Das Gericht verneinte eine Verantwortung der Anschlussinhaberin. Diese habe nicht nur vorgetragen sondern auch an Eides statt versichert, dass ihr die streitgegenständlichen Filmwerke nicht bekannt seien und dass neben ihrer volljährige Tochter auch Ihr Ehemann Zugriff auf die Internetleitung hätten.

Das OLG sah die übergangsweise Abwesenheit von Tochter und Ehemann als unschädlich für die erwähnte Erschütterung des Anscheinsbeweises an. Es käme einer Überspannung der Darlegungslast nach den genannten Kriterien gleich, wenn die Darlegung, wer Zugriff auf die fraglichen Computer habe, stundengenau erfolgen müsse. Es widerspreche jeder Lebenserfahrung, dass ein Anschlussinhaber einen alltäglichen Sachverhalt wie die Internetnutzung selbst nach wenigen Tagen noch präzise erinnere. Daher sei eine derartige vorsorgliche „lückenlose Buchführung“ nicht zu verlangen. Anders könne der Fall nur dann aussehen, wenn es zuvor schon zu einer Abmahnung wegen einer Urheberrechtsverletzung durch die Internetnutzung gekommen sei. Doch die Anschlussinhaberin habe an Eides statt versichert, dass die gegenständliche Abmahnung die erste gewesen sei.

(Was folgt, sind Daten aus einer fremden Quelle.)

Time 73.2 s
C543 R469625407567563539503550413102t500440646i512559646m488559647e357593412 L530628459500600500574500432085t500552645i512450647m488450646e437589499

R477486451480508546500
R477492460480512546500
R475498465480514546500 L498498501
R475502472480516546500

Das Gericht hob noch einmal deutlich hervor, dass es sich bei der sekundären Darlegungslast des Anschlussinhabers gerade nicht um eine Beweislastumkehr handle.

Das OLG Hamburg verneinte auch eine Störerhaftung, denn ebenfalls nach den Grundsätzen der Entscheidung BearShare (s.o.) bestünden keine anlasslosen prüf- und kontrollpflichten und bei volljährigen Familienmitgliedern auch keine Aufklärungspflicht über die Nutzung von Tauschbörsen ohne konkrete Anhaltspunkte.